Slowly Changing Dimension (Processing)
The SCD stage reads source data on the input link, performs a dimension table ookup on the reference link, and writes data on the output link. The output link can pass data to another SCD stage, to a different type of processing stage, or to a fact table. The dimension update link is a separate output link that carries changes to the dimension. You can perform these steps in a single job or a series of jobs, depending on the number of dimensions in your database and your performance requirements.
‘What type of SCD can you perform using this stage?’
SCD Type 1
Overwrites an attribute in a dimension table.
SCD Type 2
Adds a new row to a dimension table.
Sort (Processing)
Sort, an active stage, sorts a variety of data. It sorts small amounts of data efficiently in memory when there is enough main memory available.

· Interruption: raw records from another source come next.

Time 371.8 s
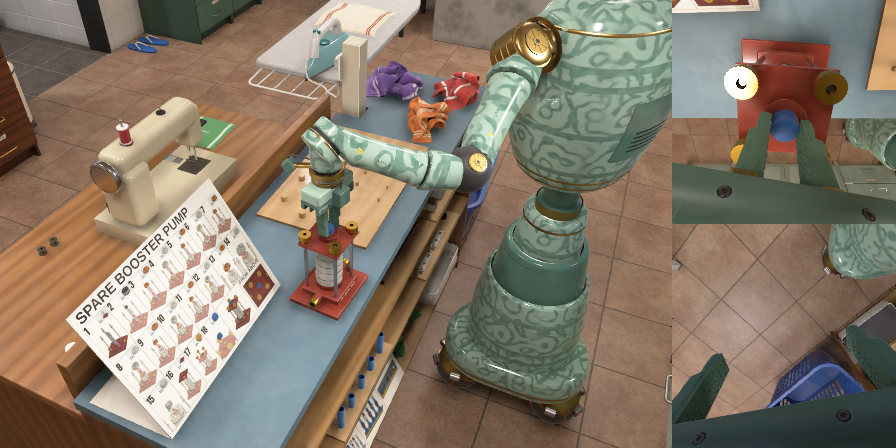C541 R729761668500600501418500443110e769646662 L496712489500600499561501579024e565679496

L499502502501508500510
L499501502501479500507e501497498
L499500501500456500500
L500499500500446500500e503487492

It sorts large amounts of data using temporary disk storage, not virtual memory swap space.
Transformer (Processing)
Transformer stages allow you to create transformations to apply to your data. These transformations can be simple or complex and can be applied to individual columns in your data. Transformations are specified using a set of functions.
Hierarchical Data (Real Time)
Use the Hierarchical Data stage to create powerful hierarchical transformations, parse and compose JSON/XML data, and invoke REST web services with high performance and scalability.
WebSphere MQ Connector (Real Time)
You can use the IBM® WebSphere® MQ connector in your jobs to read messages from and write messages to message queues in IBM WebSphere MQ enterprise applications. You can use the IBM WebSphere MQ connector in any of the following ways:
- As an intermediary that enables applications to communicate by exchanging messages.
- As a path for the transmission of older data to a message queue.
- As a message queue reader for transmission to a non-messaging target.